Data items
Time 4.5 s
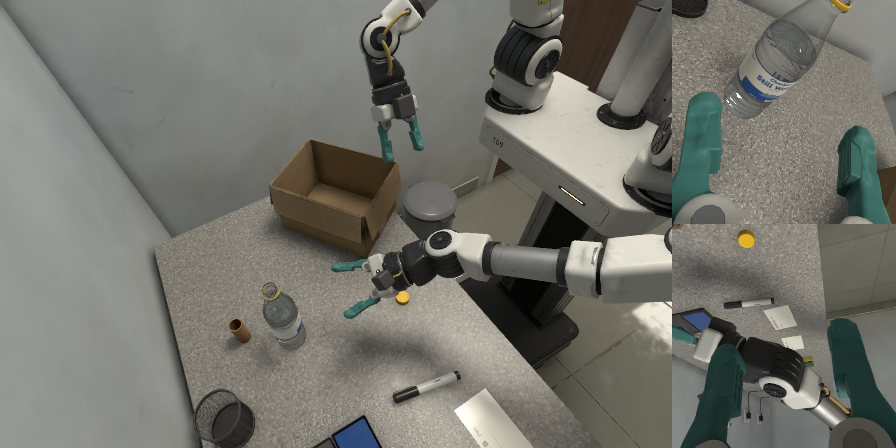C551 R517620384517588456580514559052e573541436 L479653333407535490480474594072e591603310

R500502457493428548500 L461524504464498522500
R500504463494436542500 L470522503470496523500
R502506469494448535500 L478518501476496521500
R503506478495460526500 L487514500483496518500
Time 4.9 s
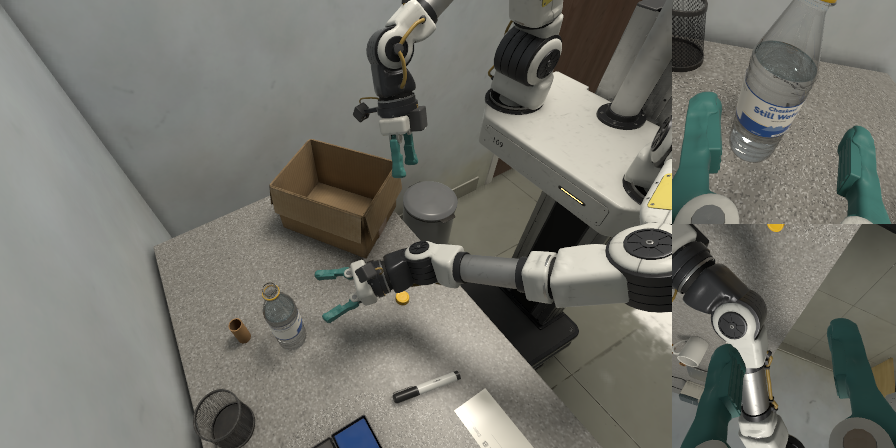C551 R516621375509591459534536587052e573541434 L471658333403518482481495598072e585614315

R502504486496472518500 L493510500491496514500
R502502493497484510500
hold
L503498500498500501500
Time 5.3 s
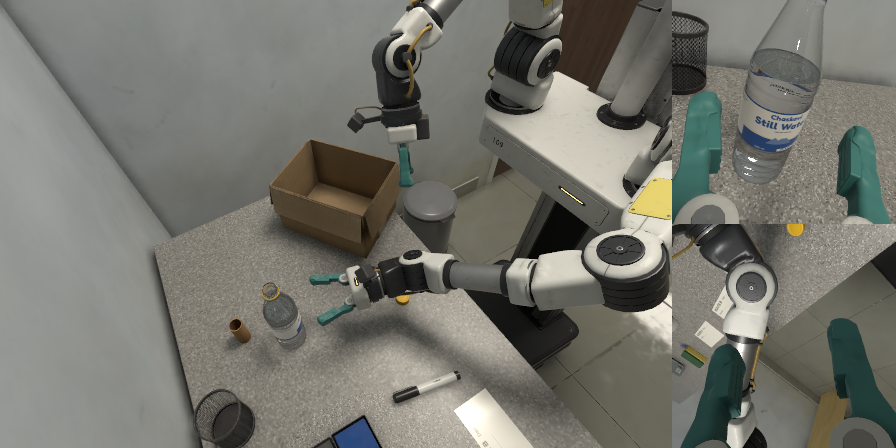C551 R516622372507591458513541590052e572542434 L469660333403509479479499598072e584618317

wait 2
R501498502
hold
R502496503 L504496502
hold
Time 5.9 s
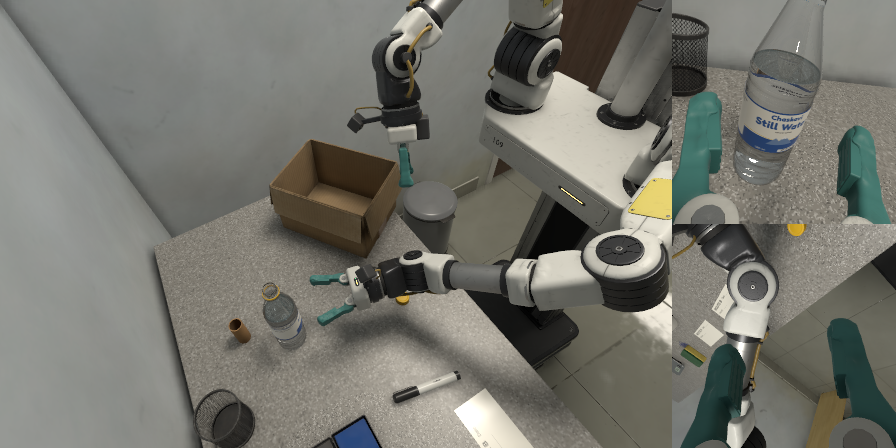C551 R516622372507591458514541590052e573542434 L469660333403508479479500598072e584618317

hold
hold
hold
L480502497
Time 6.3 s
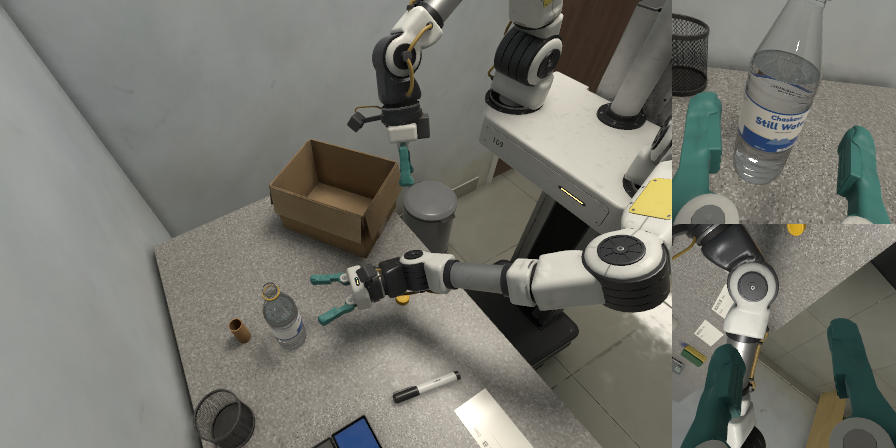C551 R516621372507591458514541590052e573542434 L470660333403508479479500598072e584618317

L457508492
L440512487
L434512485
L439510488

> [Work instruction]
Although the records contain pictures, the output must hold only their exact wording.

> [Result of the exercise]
Time 4.5 s
C551 R517620384517588456580514559052e573541436 L479653333407535490480474594072e591603310

R500502457493428548500 L461524504464498522500
R500504463494436542500 L470522503470496523500
R502506469494448535500 L478518501476496521500
R503506478495460526500 L487514500483496518500
Time 4.9 s
C551 R516621375509591459534536587052e573541434 L471658333403518482481495598072e585614315

R502504486496472518500 L493510500491496514500
R502502493497484510500
hold
L503498500498500501500
Time 5.3 s
C551 R516622372507591458513541590052e572542434 L469660333403509479479499598072e584618317

wait 2
R501498502
hold
R502496503 L504496502
hold
Time 5.9 s
C551 R516622372507591458514541590052e573542434 L469660333403508479479500598072e584618317

hold
hold
hold
L480502497
Time 6.3 s
C551 R516621372507591458514541590052e573542434 L470660333403508479479500598072e584618317

L457508492
L440512487
L434512485
L439510488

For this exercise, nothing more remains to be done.